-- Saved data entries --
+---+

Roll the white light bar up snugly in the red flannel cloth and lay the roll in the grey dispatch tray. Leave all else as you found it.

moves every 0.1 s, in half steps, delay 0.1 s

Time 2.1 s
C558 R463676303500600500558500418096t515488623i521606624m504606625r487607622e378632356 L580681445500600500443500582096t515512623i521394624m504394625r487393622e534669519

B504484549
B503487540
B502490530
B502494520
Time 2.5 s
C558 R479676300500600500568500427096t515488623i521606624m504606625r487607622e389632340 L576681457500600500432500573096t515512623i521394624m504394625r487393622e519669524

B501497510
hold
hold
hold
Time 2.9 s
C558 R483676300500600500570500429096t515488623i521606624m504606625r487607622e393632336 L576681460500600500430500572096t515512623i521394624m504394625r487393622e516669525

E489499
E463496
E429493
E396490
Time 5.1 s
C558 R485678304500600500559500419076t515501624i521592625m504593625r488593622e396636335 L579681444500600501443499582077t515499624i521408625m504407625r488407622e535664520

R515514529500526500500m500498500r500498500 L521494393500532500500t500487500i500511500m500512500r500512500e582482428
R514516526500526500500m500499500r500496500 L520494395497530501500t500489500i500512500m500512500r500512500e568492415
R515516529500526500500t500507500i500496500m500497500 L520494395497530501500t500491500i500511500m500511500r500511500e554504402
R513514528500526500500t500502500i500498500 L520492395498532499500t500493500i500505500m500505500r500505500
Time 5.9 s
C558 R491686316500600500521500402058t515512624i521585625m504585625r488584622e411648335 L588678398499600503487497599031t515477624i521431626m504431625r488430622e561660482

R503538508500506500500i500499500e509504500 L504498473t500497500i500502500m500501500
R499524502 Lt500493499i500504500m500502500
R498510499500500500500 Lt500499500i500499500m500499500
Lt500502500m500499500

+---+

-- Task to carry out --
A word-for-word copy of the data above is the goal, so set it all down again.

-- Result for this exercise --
Roll the white light bar up snugly in the red flannel cloth and lay the roll in the grey dispatch tray. Leave all else as you found it.

moves every 0.1 s, in half steps, delay 0.1 s

Time 2.1 s
C558 R463676303500600500558500418096t515488623i521606624m504606625r487607622e378632356 L580681445500600500443500582096t515512623i521394624m504394625r487393622e534669519

B504484549
B503487540
B502490530
B502494520
Time 2.5 s
C558 R479676300500600500568500427096t515488623i521606624m504606625r487607622e389632340 L576681457500600500432500573096t515512623i521394624m504394625r487393622e519669524

B501497510
hold
hold
hold
Time 2.9 s
C558 R483676300500600500570500429096t515488623i521606624m504606625r487607622e393632336 L576681460500600500430500572096t515512623i521394624m504394625r487393622e516669525

E489499
E463496
E429493
E396490
Time 5.1 s
C558 R485678304500600500559500419076t515501624i521592625m504593625r488593622e396636335 L579681444500600501443499582077t515499624i521408625m504407625r488407622e535664520

R515514529500526500500m500498500r500498500 L521494393500532500500t500487500i500511500m500512500r500512500e582482428
R514516526500526500500m500499500r500496500 L520494395497530501500t500489500i500512500m500512500r500512500e568492415
R515516529500526500500t500507500i500496500m500497500 L520494395497530501500t500491500i500511500m500511500r500511500e554504402
R513514528500526500500t500502500i500498500 L520492395498532499500t500493500i500505500m500505500r500505500
Time 5.9 s
C558 R491686316500600500521500402058t515512624i521585625m504585625r488584622e411648335 L588678398499600503487497599031t515477624i521431626m504431625r488430622e561660482

R503538508500506500500i500499500e509504500 L504498473t500497500i500502500m500501500
R499524502 Lt500493499i500504500m500502500
R498510499500500500500 Lt500499500i500499500m500499500
Lt500502500m500499500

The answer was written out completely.